About Green Plains Inc.
Green Plains Inc. (NASDAQ:GPRE) is a leading biorefining company focused on the development and utilization of fermentation, agricultural and biological technologies in the processing of annually renewable crops into sustainable value-
added ingredients. This includes the production of cleaner low carbon biofuels, renewable feedstocks for advanced biofuels and high purity alcohols for use in cleaners and disinfectants. Green Plains is an innovative producer of Ultra-High Protein and novel ingredients for animal and aquaculture diets to help satisfy a growing global appetite for sustainable protein. The Company also owns a 48.9% limited partner interest and a 2.0% general partner interest in Green Plains Partners LP.

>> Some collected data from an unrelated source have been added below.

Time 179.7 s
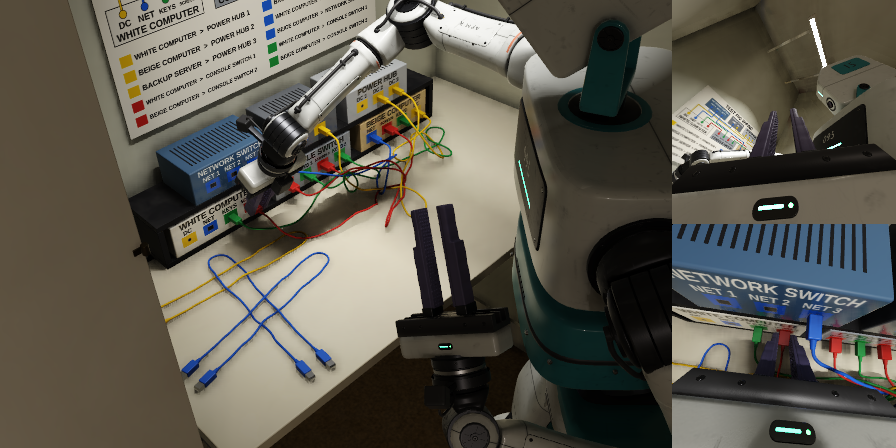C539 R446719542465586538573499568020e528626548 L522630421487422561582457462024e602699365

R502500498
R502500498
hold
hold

This news release includes forward-looking statements within the meaning of the Private Securities Litigation Reform Act of 1995, as amended. Forward-looking statements reflect management’s current views, which are subject to risks and uncertainties including, but not limited to, anticipated financial and operating results, plans and objectives that are not historical in nature. These statements may be identified by words such as “believe,” “expect,” “may,” “should,” “will” and similar expressions. Factors that could cause actual results to differ materially from those expressed or implied include: disruption caused by health epidemics, such as the coronavirus outbreak, competition in the industries in which Green Plains operates; commodity market risks, financial market risks; counterparty risks; risks associated with changes to federal policy or regulation, including changes to tax laws; risks related to closing and achieving anticipated results from acquisitions and disposals. Other factors can include risks associated with Green Plains’ ability to realize higher margins anticipated from the company’s high protein feed, clean sugar, specialty alcohol and carbon sequestrations initiatives; to achieve anticipated savings from Project 24; to successfully pursue its ongoing transformation strategy and other risks discussed in Green Plains’ reports filed with the Securities and Exchange Commission. Investors are cautioned not to place undue reliance on forward-looking statements, which speak only as of the date of this news release. Green Plains assumes no obligation to update any such forward-looking statements, except as required by law.